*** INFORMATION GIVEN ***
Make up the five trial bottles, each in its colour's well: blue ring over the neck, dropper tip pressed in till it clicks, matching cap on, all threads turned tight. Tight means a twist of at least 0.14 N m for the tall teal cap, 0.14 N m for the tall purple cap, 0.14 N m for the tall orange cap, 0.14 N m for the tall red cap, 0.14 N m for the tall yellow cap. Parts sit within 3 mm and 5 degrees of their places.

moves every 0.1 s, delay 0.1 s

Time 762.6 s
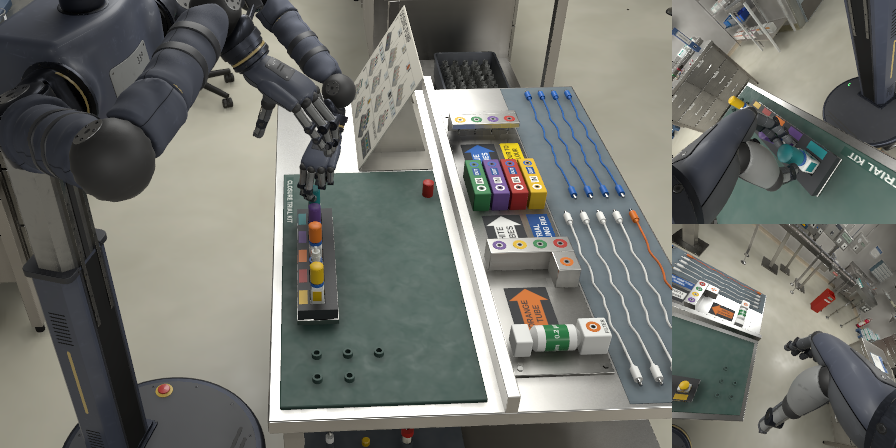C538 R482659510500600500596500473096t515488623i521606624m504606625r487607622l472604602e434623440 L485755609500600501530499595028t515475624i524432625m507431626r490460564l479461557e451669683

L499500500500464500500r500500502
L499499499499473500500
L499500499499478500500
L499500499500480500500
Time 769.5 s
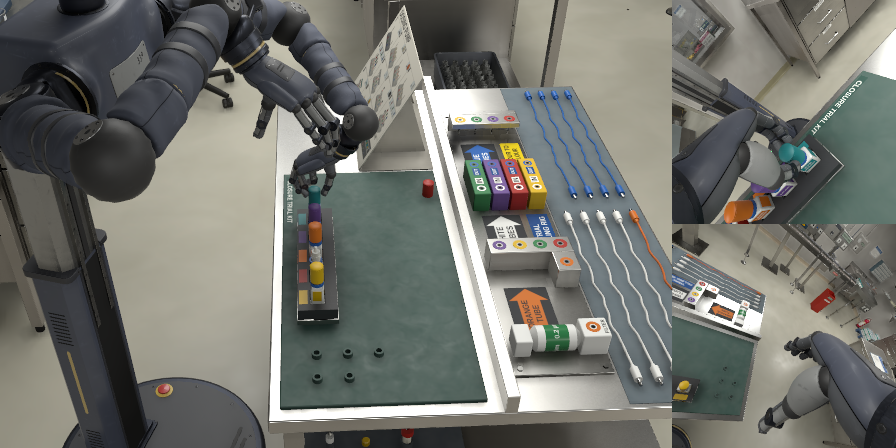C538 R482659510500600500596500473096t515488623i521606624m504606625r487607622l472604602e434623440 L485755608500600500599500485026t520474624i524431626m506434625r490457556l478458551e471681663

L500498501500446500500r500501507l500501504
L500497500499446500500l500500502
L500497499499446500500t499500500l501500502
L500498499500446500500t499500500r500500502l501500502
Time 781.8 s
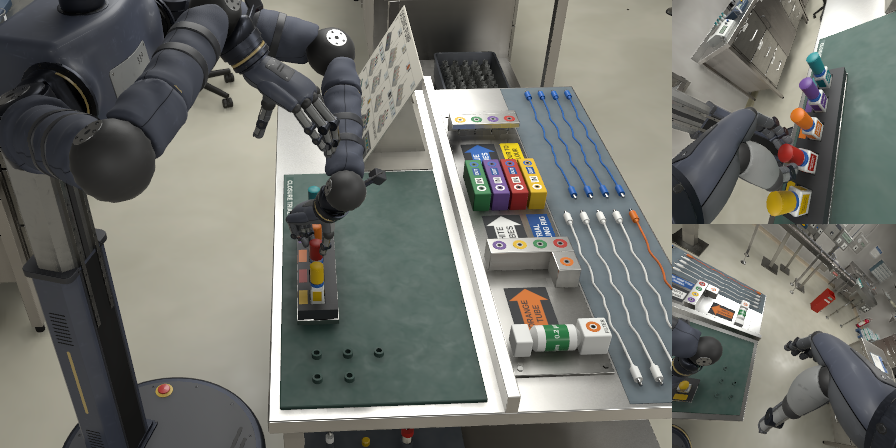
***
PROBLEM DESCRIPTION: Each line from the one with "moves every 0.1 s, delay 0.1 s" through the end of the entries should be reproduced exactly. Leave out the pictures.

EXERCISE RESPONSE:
moves every 0.1 s, delay 0.1 s

Time 762.6 s
C538 R482659510500600500596500473096t515488623i521606624m504606625r487607622l472604602e434623440 L485755609500600501530499595028t515475624i524432625m507431626r490460564l479461557e451669683

L499500500500464500500r500500502
L499499499499473500500
L499500499499478500500
L499500499500480500500
Time 769.5 s
C538 R482659510500600500596500473096t515488623i521606624m504606625r487607622l472604602e434623440 L485755608500600500599500485026t520474624i524431626m506434625r490457556l478458551e471681663

L500498501500446500500r500501507l500501504
L500497500499446500500l500500502
L500497499499446500500t499500500l501500502
L500498499500446500500t499500500r500500502l501500502
Time 781.8 s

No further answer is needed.